In the Order, ONRR explained that Hess's use of the Unit Average price to value its CO2 production was unacceptable because no mechanism was in place to verify (1) if the Unit sales price reported by all producers to the Unit Operator was in accordance with federal regulations; (2) how the price was derived from producers; (3) if producers reduced their reported Unit prices, as provided to the Unit Operator, by the cost of placing the CO2 production into marketable condition; (4) if calculated transportation costs were in accordance with federal regulations; or (5) if all federal lessees were using the Unit Average price when paying royalties. Id. at 272. Put simply, ONRR rejected Hess's supplied Unit Average valuation because it included unverified arm's-length and non-arm's-length sales.
ONRR then outlined how Hess was required to value its CO2 production for royalty purposes. The majority of the CO2 that Hess produced (more than 99%) was transported for use in the Permian Basin EOR units, and while Hess sold a de minimus volume of CO2 under the single arm's-length Fasken Contract, “the gross proceeds were not equivalent to the gross proceeds derived from, or paid under, comparable arm's-length contracts.” Id. at 271. Taking this into consideration along with the variability of pricing mechanisms present in the Hess Purchase Contracts, ONRR directed the use of the following valuations for the audit period:
• January 2002–September 2003 & April 2008–November 2010: The best representation of value for these periods was a “weighted average,” which included only Hess's verified purchases of CO2 in the Permian Basin as well as the Fasken Contract.

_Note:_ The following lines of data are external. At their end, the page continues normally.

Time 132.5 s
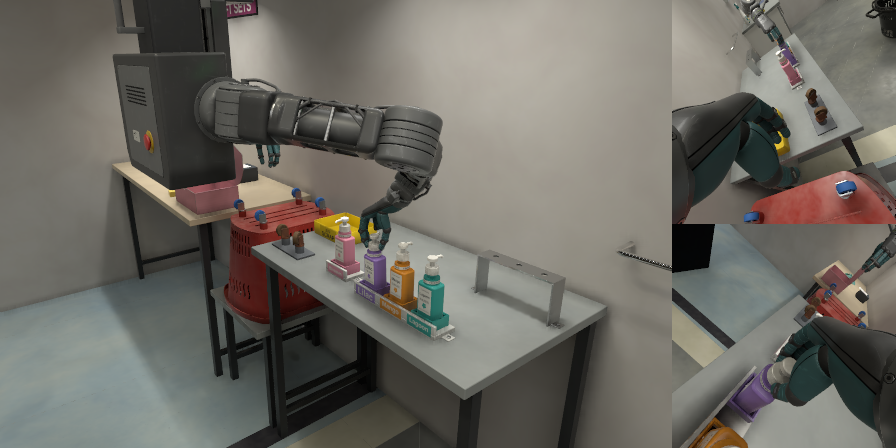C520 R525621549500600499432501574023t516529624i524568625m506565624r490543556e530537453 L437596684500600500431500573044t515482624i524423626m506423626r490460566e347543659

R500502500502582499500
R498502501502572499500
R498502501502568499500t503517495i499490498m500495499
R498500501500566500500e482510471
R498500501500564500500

• October 2003–March 2008: The best representation of value for this period was the Smithson formula because this formula was based on transparent, reliable, and relevant evidence including expert testimony from Hess's valuation specialist and CO2 purchase contracts, pricing mechanisms, and historical contracting practices from this time.10
Id. at 273–74.
ONRR further agreed with New Mexico's conclusion that Hess could not deduct its compression and dehydration costs as a transportation allowance. Id. at 275–76. ONRR observed that the pressure required for CO2 delivery along the pipelines to the Permian Basin did not exceed the pressure requirements for use in the Permian Basin EOR units, plus typical sales or purchases contracts for the Unit's CO2 production also contained these pressure requirements as a condition for use in the Permian Basin EOR units. Id. at 275. The costs of compression and dehydration up to the EOR requirements, ONRR reasoned, therefore were costs of placing the CO2 into marketable condition. Id. ONRR noted that substantial case law supported its position to disallow the costs of compression and dehydration necessary to meet pressure requirements for CO2 delivery to EOR operations. Id. at 276 (citing Devon Energy Corp. v. Kempthorne, 551 F.3d 1030, 1036–40 (D.C. Cir. 2008), and Amoco Prod. Co. v. Watson, 410 F.3d 722, 729–31 (D.C. Cir. 2005), aff'd sub nom., BP Am. Prod. Co. v. Burton, 549 U.S. 84, 127 S.Ct. 638, 166 L.Ed.2d 494 (2006)). Hess appealed the Order to ONRR's Director. Id. at 218.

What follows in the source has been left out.